AITA
First post. Just need some clarity because I feel crazy over this situation.
My bff since high school has unfortunately lost a child in a very traumatic way. Due to state laws she had to carry a terminally ill child. I won’t elaborate more as it is not anyones business but important for context. I understand how severely she is grieving and while I’ll never understand fully I wanna be there for her.

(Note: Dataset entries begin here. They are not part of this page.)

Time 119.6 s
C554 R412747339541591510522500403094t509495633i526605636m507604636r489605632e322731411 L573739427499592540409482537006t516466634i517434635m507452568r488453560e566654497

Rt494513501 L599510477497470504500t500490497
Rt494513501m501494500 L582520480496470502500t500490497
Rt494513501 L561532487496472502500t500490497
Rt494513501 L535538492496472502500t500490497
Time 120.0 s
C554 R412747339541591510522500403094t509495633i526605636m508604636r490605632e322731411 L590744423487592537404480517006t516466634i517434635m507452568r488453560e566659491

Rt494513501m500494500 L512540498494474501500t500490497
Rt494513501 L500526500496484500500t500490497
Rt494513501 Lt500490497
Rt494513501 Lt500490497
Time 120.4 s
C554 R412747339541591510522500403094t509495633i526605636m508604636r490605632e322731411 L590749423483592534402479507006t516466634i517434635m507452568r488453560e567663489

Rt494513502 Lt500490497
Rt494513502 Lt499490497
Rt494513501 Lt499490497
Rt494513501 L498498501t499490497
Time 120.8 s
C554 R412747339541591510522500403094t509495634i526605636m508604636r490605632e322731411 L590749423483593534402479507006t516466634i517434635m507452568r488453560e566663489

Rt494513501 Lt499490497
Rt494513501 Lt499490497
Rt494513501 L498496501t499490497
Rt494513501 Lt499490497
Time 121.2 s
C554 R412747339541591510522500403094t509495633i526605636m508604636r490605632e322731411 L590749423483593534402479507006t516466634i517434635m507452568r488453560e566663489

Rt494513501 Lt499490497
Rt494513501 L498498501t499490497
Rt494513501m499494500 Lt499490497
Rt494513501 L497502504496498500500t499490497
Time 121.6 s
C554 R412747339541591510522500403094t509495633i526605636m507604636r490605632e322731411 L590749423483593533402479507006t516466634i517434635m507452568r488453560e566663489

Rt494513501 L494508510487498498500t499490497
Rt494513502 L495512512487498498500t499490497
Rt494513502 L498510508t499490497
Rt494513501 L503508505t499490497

It’s been some time (3mos) since this has happened to the “incident.”
I found out I was pregnant and we were speaking about it. We both came to the understanding that she wouldn’t always be able to discuss my pregnancy. We were on the phone and she brought up genetic testing and I told her that unless ultrasounds or my doctor had concerns I wouldn’t be going for genetic testing. At this point I hadn’t even spoken to a doctor yet and I didn’t even know what testing there was out there. And my friend also went that route. She hung up very abruptly.
A day later I received a nasty text from her. Her basically already telling me I’m going to be a bad mom, that she doesn’t support my ignorant approach, that she can’t stand by while I mishandle and mismanage my pregnancy because she unfortunately found something wrong in scans and she would have done anything to have known sooner.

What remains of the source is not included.